Systemic treatment of metastatic prostate cancer usually involves ADT to help lower serum testosterone levels to castrate levels. The optimal time to initiate systemic therapy is uncertain for patients with metastatic disease, but several trials have found that immediate compared to delayed ADT was associated with a statistically significant decrease in prostate cancer-related death although there was no OS benefit (112). A trial seeking to assess whether intermittent ADT was non-inferior to continuous therapy found a median survival of 5.8 years in the continuous-therapy group and 5.1 years in the intermittent-therapy group (113). Gonadotropin releasing hormone agonists (GnRH) are used as “medical castration”. A meta-analysis comparing a GnRH agonist with orchiectomy found no significant difference between the two groups (median survivals of 20 to 40 months) (114). GnRH agonists can cause a transient surge of luteinizing hormone known as the “flare phenomenon” which can initially worsen disease. This proves problematic in cases such as impending epidural spinal cord compression or urinary tract outflow obstruction. Antiandrogens (flutamide, bicalutamide) may be useful in preventing this phenomenon.

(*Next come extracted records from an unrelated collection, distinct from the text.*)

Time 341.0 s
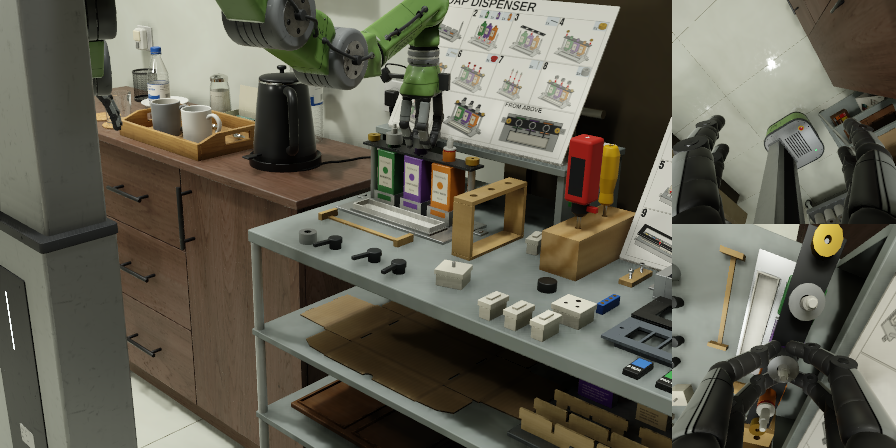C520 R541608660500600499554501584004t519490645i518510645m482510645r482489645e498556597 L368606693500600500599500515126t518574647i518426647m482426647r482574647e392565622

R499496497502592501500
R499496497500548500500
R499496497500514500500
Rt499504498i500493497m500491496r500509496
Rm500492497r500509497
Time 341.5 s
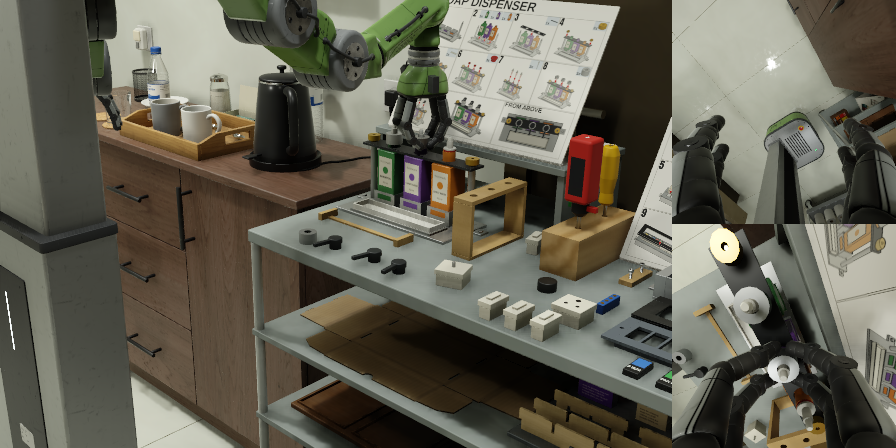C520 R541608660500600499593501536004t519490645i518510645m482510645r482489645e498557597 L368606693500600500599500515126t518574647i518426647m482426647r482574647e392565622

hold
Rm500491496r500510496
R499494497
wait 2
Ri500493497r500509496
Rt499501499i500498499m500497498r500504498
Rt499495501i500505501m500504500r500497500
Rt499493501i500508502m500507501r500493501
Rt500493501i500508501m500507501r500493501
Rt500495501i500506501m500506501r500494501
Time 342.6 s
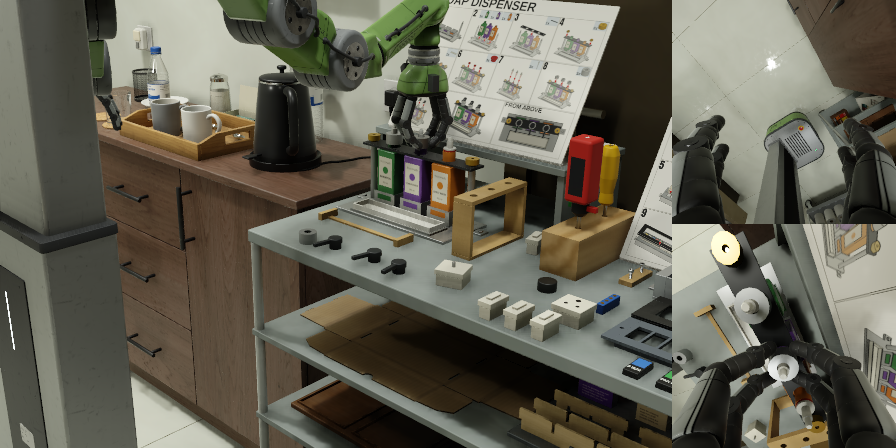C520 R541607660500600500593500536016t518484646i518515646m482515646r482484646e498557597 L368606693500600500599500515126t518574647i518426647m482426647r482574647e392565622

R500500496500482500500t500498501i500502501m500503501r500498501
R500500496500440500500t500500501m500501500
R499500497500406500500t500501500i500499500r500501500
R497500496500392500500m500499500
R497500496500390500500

Castrate resistant disease

Patients with disease progression (PSA increase, new metastases, progression of metastases) while receiving ADT are considered to have castrate resistant disease. Abiraterone and enzalutamide have both shown significant improvements in OS compared with placebo in phase III trials with castrate resistant prostate cancer. Abiraterone, an oral small molecule that blocks the synthesis of androgens, is approved for patients who have metastatic castrate resistant prostate cancer based on phase III data. Abiraterone prolonged OS compared with prednisone alone (14.8 vs. 10.9 months) in men who had previously been treated with docetaxel and in those who were chemotherapy naïve (115,116). The phase III data for enzalutamide in metastatic, castration resistant patients showed a median OS of 18.4 months versus 13.6 months for placebo (117). Alternative endocrine therapies such as glucocorticoids, ketoconazole (118), and antiandrogens (bicalutamide, flutamide) (119) may help stabilize disease but have not shown OS benefits.

Sipuleucel-T, an autologous dendritic cell therapeutic vaccine designed to enhance the immune T cell response to prostatic acid phosphatase, is a treatment option in asymptomatic or minimally symptomatic men (PS 0 or 1) with metastatic, castration resistant prostate cancer. Phase III data for sipuleucel-T showed improvement in OS (25.8 vs. 21.7 months in the placebo group) (120).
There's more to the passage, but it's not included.